Note that "a" and "b" are equivalent. They can be interchanged in the equations. Hence we may also conclude

b^4 = i
(ba)^3 = i
(baa)^2 = i
(bbaa)^2 = i

Similarly any "a" can be replaced by "-a", the reverse path, or any "b" by "-b". Also not that "aaa" is the same as "-a". Hence we can write:

aaa = -a

And hence,
(aaab)^3 = ((-a)b)^3 = i
(aaabb)^2 = ((-a)bb)^2 = i

Any sequence that forms a loop (equals i) can be started at any point (ie can be rotated) and it still forms a loop. Hence the following are equivalent.

(aba)^4 = i = aba.aba.aba.aba = aab.aab.aab.aab = (aab)^4.

hence we have,
(aab)^4 = i
(baa)^4 = i
(abba)^2 = i

Of course, I have missed some. You can fill them in with what you know now.

Now if we select "c" to be some string a and b, such that c^3 = 1, for example c = ab, we can draw a new cayley diagram from the resulting triangles and one of the squares (example a^4 = 1). The "c" arrows are drawn in green here.

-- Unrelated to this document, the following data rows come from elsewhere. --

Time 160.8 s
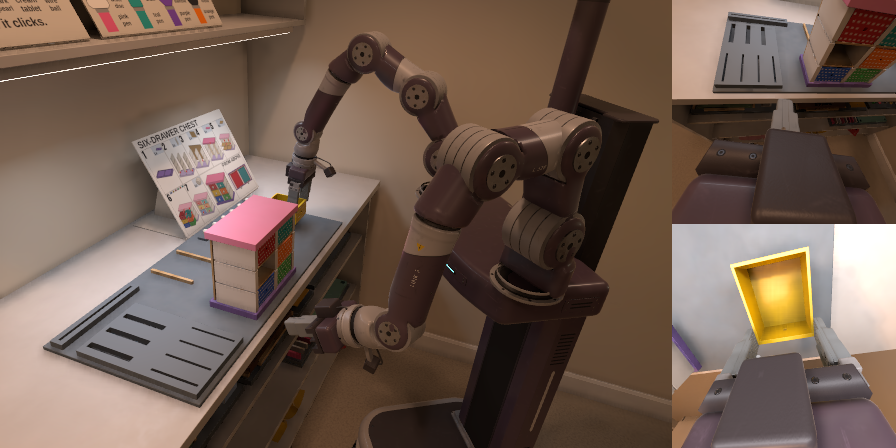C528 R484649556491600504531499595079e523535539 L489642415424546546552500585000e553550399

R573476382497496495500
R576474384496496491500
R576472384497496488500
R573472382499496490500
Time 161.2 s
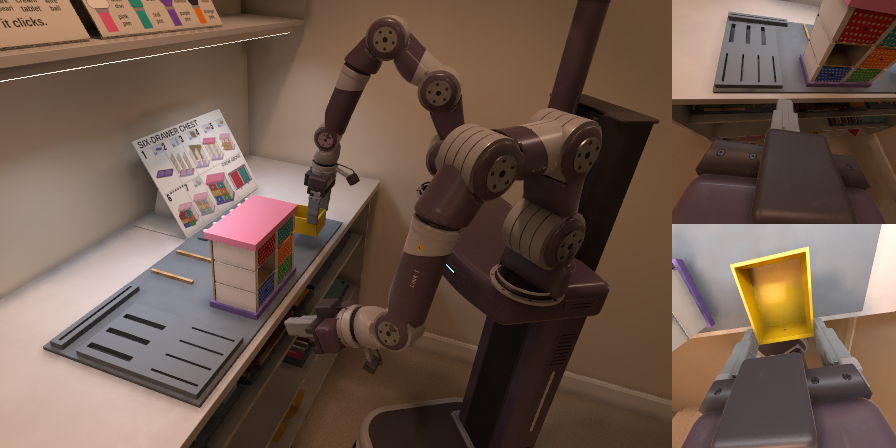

This maybe visualized as a solid. A cube with each vertex replaced by a triangle and each edge having the width of the triangle's side. Now a very good diagram of the front view:

The above group, corresponding to the diagrams, has a name - it is the symmetry group S4. It corresponds to the permutations of 4 character tuple, (A,B,C,D). How many permutations are there? There are 24. These can be though of as the 24 different points on the above diagram.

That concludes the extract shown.